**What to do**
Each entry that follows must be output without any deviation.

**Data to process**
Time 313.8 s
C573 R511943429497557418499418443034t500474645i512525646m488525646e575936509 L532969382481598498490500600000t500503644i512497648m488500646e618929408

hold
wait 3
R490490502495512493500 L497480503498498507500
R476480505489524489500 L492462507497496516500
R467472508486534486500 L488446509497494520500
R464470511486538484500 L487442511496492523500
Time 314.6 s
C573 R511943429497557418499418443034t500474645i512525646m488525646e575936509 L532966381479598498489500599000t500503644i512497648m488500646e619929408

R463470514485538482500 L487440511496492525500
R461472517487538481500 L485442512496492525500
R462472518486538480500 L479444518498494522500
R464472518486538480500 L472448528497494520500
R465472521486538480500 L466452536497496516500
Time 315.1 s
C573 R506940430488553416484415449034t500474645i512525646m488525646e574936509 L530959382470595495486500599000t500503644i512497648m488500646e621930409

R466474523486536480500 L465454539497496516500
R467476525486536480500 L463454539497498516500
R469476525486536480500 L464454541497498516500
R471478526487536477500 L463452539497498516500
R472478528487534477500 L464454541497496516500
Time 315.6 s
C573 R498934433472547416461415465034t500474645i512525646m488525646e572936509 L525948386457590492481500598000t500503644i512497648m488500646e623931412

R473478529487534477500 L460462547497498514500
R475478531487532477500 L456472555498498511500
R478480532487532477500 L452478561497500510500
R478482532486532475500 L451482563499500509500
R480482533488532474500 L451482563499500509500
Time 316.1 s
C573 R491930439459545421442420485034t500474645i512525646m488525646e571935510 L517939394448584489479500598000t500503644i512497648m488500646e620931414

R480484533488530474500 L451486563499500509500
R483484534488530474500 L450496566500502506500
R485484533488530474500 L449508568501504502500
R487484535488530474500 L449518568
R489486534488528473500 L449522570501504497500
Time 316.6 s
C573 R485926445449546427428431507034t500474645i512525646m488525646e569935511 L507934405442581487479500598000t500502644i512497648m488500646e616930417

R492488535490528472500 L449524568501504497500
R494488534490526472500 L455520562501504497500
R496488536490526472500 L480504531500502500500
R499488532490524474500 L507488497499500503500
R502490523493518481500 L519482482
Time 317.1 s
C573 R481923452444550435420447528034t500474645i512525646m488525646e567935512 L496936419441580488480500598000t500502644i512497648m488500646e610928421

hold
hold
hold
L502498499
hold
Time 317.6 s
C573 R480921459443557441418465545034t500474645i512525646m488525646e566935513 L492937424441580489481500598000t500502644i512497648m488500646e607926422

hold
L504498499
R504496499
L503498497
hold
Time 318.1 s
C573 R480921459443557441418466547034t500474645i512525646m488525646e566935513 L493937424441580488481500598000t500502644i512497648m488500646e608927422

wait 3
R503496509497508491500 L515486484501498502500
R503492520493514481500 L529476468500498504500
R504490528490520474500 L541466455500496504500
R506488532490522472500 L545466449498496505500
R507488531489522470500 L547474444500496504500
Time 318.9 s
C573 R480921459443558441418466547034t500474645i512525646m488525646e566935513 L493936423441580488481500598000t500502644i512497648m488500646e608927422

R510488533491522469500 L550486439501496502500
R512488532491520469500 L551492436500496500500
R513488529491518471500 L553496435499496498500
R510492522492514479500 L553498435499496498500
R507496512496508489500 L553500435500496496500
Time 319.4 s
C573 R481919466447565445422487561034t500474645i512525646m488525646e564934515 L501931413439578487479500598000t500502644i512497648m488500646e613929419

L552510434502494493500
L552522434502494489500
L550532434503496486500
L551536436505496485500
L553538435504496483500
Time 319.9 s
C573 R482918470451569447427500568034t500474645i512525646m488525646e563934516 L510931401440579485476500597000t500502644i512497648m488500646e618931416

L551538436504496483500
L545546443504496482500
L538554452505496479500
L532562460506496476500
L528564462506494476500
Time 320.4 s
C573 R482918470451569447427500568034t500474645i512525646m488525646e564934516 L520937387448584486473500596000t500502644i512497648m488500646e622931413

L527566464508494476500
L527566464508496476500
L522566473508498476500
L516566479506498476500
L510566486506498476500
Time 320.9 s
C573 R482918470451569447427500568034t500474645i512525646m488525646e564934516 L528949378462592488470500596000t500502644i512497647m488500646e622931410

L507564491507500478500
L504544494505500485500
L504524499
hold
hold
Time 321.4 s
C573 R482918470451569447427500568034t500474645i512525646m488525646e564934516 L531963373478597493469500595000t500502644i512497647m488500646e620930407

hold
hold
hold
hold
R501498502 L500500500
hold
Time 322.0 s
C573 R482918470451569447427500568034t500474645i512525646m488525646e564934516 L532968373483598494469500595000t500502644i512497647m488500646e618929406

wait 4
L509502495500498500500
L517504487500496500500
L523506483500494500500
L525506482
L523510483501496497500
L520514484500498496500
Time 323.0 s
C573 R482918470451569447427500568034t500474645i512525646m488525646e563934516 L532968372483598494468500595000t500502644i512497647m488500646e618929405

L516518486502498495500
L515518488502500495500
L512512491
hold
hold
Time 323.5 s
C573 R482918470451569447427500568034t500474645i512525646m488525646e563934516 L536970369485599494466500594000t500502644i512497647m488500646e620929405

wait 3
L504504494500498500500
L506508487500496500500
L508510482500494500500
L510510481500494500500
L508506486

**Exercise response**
Time 313.8 s
C573 R511943429497557418499418443034t500474645i512525646m488525646e575936509 L532969382481598498490500600000t500503644i512497648m488500646e618929408

hold
wait 3
R490490502495512493500 L497480503498498507500
R476480505489524489500 L492462507497496516500
R467472508486534486500 L488446509497494520500
R464470511486538484500 L487442511496492523500
Time 314.6 s
C573 R511943429497557418499418443034t500474645i512525646m488525646e575936509 L532966381479598498489500599000t500503644i512497648m488500646e619929408

R463470514485538482500 L487440511496492525500
R461472517487538481500 L485442512496492525500
R462472518486538480500 L479444518498494522500
R464472518486538480500 L472448528497494520500
R465472521486538480500 L466452536497496516500
Time 315.1 s
C573 R506940430488553416484415449034t500474645i512525646m488525646e574936509 L530959382470595495486500599000t500503644i512497648m488500646e621930409

R466474523486536480500 L465454539497496516500
R467476525486536480500 L463454539497498516500
R469476525486536480500 L464454541497498516500
R471478526487536477500 L463452539497498516500
R472478528487534477500 L464454541497496516500
Time 315.6 s
C573 R498934433472547416461415465034t500474645i512525646m488525646e572936509 L525948386457590492481500598000t500503644i512497648m488500646e623931412

R473478529487534477500 L460462547497498514500
R475478531487532477500 L456472555498498511500
R478480532487532477500 L452478561497500510500
R478482532486532475500 L451482563499500509500
R480482533488532474500 L451482563499500509500
Time 316.1 s
C573 R491930439459545421442420485034t500474645i512525646m488525646e571935510 L517939394448584489479500598000t500503644i512497648m488500646e620931414

R480484533488530474500 L451486563499500509500
R483484534488530474500 L450496566500502506500
R485484533488530474500 L449508568501504502500
R487484535488530474500 L449518568
R489486534488528473500 L449522570501504497500
Time 316.6 s
C573 R485926445449546427428431507034t500474645i512525646m488525646e569935511 L507934405442581487479500598000t500502644i512497648m488500646e616930417

R492488535490528472500 L449524568501504497500
R494488534490526472500 L455520562501504497500
R496488536490526472500 L480504531500502500500
R499488532490524474500 L507488497499500503500
R502490523493518481500 L519482482
Time 317.1 s
C573 R481923452444550435420447528034t500474645i512525646m488525646e567935512 L496936419441580488480500598000t500502644i512497648m488500646e610928421

hold
hold
hold
L502498499
hold
Time 317.6 s
C573 R480921459443557441418465545034t500474645i512525646m488525646e566935513 L492937424441580489481500598000t500502644i512497648m488500646e607926422

hold
L504498499
R504496499
L503498497
hold
Time 318.1 s
C573 R480921459443557441418466547034t500474645i512525646m488525646e566935513 L493937424441580488481500598000t500502644i512497648m488500646e608927422

wait 3
R503496509497508491500 L515486484501498502500
R503492520493514481500 L529476468500498504500
R504490528490520474500 L541466455500496504500
R506488532490522472500 L545466449498496505500
R507488531489522470500 L547474444500496504500
Time 318.9 s
C573 R480921459443558441418466547034t500474645i512525646m488525646e566935513 L493936423441580488481500598000t500502644i512497648m488500646e608927422

R510488533491522469500 L550486439501496502500
R512488532491520469500 L551492436500496500500
R513488529491518471500 L553496435499496498500
R510492522492514479500 L553498435499496498500
R507496512496508489500 L553500435500496496500
Time 319.4 s
C573 R481919466447565445422487561034t500474645i512525646m488525646e564934515 L501931413439578487479500598000t500502644i512497648m488500646e613929419

L552510434502494493500
L552522434502494489500
L550532434503496486500
L551536436505496485500
L553538435504496483500
Time 319.9 s
C573 R482918470451569447427500568034t500474645i512525646m488525646e563934516 L510931401440579485476500597000t500502644i512497648m488500646e618931416

L551538436504496483500
L545546443504496482500
L538554452505496479500
L532562460506496476500
L528564462506494476500
Time 320.4 s
C573 R482918470451569447427500568034t500474645i512525646m488525646e564934516 L520937387448584486473500596000t500502644i512497648m488500646e622931413

L527566464508494476500
L527566464508496476500
L522566473508498476500
L516566479506498476500
L510566486506498476500
Time 320.9 s
C573 R482918470451569447427500568034t500474645i512525646m488525646e564934516 L528949378462592488470500596000t500502644i512497647m488500646e622931410

L507564491507500478500
L504544494505500485500
L504524499
hold
hold
Time 321.4 s
C573 R482918470451569447427500568034t500474645i512525646m488525646e564934516 L531963373478597493469500595000t500502644i512497647m488500646e620930407

hold
hold
hold
hold
R501498502 L500500500
hold
Time 322.0 s
C573 R482918470451569447427500568034t500474645i512525646m488525646e564934516 L532968373483598494469500595000t500502644i512497647m488500646e618929406

wait 4
L509502495500498500500
L517504487500496500500
L523506483500494500500
L525506482
L523510483501496497500
L520514484500498496500
Time 323.0 s
C573 R482918470451569447427500568034t500474645i512525646m488525646e563934516 L532968372483598494468500595000t500502644i512497647m488500646e618929405

L516518486502498495500
L515518488502500495500
L512512491
hold
hold
Time 323.5 s
C573 R482918470451569447427500568034t500474645i512525646m488525646e563934516 L536970369485599494466500594000t500502644i512497647m488500646e620929405

wait 3
L504504494500498500500
L506508487500496500500
L508510482500494500500
L510510481500494500500
L508506486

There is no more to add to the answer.